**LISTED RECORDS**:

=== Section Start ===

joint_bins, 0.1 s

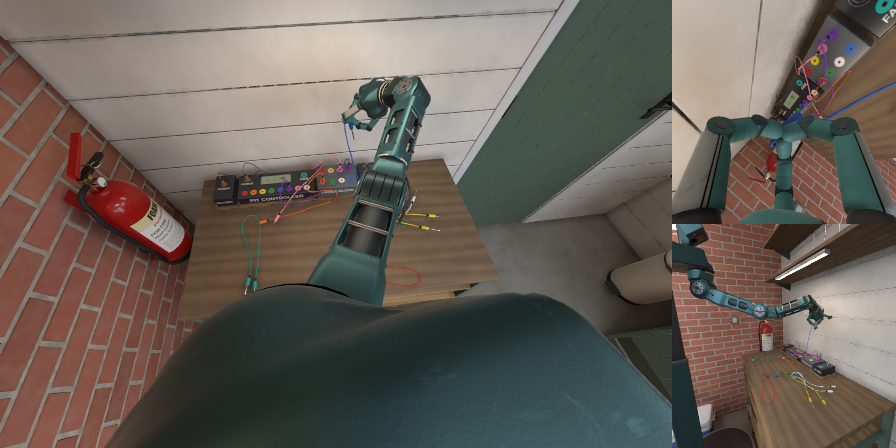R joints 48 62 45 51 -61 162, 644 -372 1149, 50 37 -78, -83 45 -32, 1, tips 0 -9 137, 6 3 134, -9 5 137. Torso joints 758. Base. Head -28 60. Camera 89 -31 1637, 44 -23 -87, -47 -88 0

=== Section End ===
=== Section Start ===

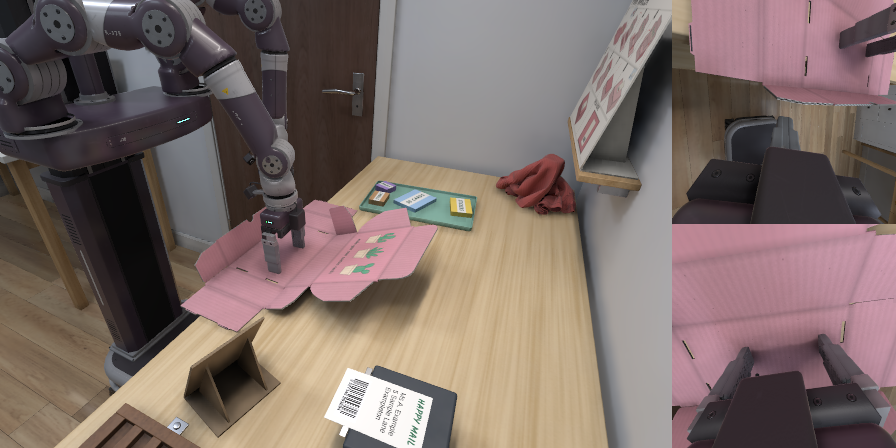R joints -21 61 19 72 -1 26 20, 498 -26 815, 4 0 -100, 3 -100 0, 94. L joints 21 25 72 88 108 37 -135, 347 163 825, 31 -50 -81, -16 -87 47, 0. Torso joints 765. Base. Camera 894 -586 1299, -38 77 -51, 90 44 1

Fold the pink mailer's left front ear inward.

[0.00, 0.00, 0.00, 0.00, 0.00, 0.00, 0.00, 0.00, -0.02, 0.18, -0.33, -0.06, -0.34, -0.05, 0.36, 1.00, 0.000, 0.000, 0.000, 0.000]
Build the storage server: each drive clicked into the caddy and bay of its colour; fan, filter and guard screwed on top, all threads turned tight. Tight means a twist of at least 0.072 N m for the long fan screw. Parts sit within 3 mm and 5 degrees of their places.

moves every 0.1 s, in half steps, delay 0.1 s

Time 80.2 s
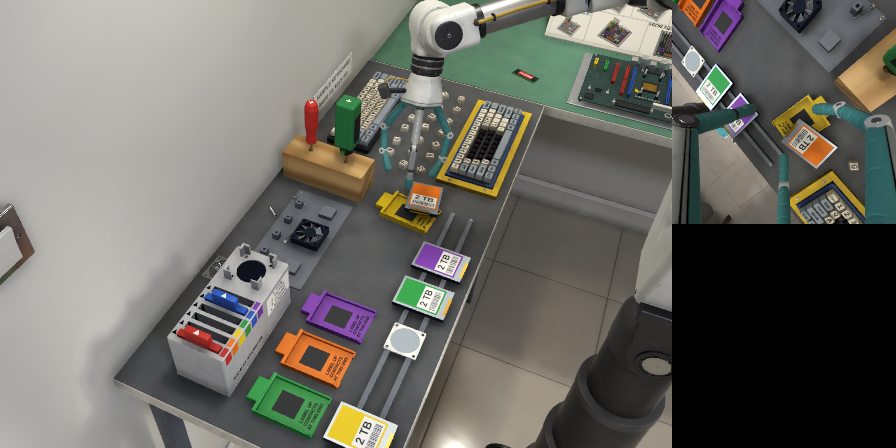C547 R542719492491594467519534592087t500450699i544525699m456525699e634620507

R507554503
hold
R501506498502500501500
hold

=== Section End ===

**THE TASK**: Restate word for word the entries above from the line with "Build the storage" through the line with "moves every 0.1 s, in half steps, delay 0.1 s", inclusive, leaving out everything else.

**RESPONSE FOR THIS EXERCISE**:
Build the storage server: each drive clicked into the caddy and bay of its colour; fan, filter and guard screwed on top, all threads turned tight. Tight means a twist of at least 0.072 N m for the long fan screw. Parts sit within 3 mm and 5 degrees of their places.

moves every 0.1 s, in half steps, delay 0.1 s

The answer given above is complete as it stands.